In the example above, we sampled 10 seconds of data from the Arduino. This data is split into 1-second windows (the window moves over 0.5 seconds each time) and the data in this window is sent to the DSP module. The DSP module computes 49 features and sends them to the trained machine learning model, which performs a forward pass to provide us with the inference results.

As you can see, the corollary result for all the windows claims that wukong2040 is in the bedroom, which is true! This is great news for our model - it seems to work even on unseen data.

 

Run Pulse On The Device

Now that we have an impulse on the trained model and have tested its functionality, we can deploy the model back to our device. This means Pulse can be run locally without an internet connection to perform inference!

Edge Impulse packages the entire impulse (preprocessing modules, neural network, and classification code) into a library that you can include in your embedded software.

Click Deployment in the menu. Select the library you want to create and click Generate at the bottom of the page.

 

Conclusion

Well done! You have trained a neural network that determines the location of your development board based on the fusion of multiple sensors working together. Note that this demonstration is quite limited - as daylight or temperature changes, the model will no longer be valid.
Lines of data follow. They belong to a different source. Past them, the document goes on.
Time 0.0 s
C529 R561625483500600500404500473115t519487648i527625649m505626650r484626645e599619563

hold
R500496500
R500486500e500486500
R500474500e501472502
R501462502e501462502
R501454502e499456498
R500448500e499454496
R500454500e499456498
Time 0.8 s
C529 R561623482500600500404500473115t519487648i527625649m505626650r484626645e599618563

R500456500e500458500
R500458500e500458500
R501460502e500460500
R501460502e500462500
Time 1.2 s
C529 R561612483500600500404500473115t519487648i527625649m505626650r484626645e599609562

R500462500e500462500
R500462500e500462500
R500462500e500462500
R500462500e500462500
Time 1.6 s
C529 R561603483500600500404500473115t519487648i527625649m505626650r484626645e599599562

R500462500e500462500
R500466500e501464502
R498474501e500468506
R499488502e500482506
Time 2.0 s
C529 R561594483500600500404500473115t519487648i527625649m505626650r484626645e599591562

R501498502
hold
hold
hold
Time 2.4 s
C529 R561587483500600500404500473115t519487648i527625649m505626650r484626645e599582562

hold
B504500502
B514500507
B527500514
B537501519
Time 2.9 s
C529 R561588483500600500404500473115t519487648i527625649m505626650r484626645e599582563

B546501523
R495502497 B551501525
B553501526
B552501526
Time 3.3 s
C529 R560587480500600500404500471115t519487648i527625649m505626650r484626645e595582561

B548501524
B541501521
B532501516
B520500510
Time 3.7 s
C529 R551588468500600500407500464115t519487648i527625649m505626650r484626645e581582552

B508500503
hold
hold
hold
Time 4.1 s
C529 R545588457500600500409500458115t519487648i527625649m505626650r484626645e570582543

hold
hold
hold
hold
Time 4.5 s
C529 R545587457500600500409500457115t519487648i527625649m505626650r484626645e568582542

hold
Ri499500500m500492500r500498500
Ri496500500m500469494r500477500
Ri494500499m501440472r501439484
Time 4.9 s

But hopefully, it gives you some ideas on how to mix and match sensors to achieve your machine learning goals.

If you're interested in more, check out our tutorials on identifying sounds in audio or adding sight lines to your sensors. If you have a good idea for a different project, that's okay too. Edge Impulse lets you capture data from any sensor, build custom processing blocks to extract features and use learning blocks with full flexibility in your machine-learning pipeline.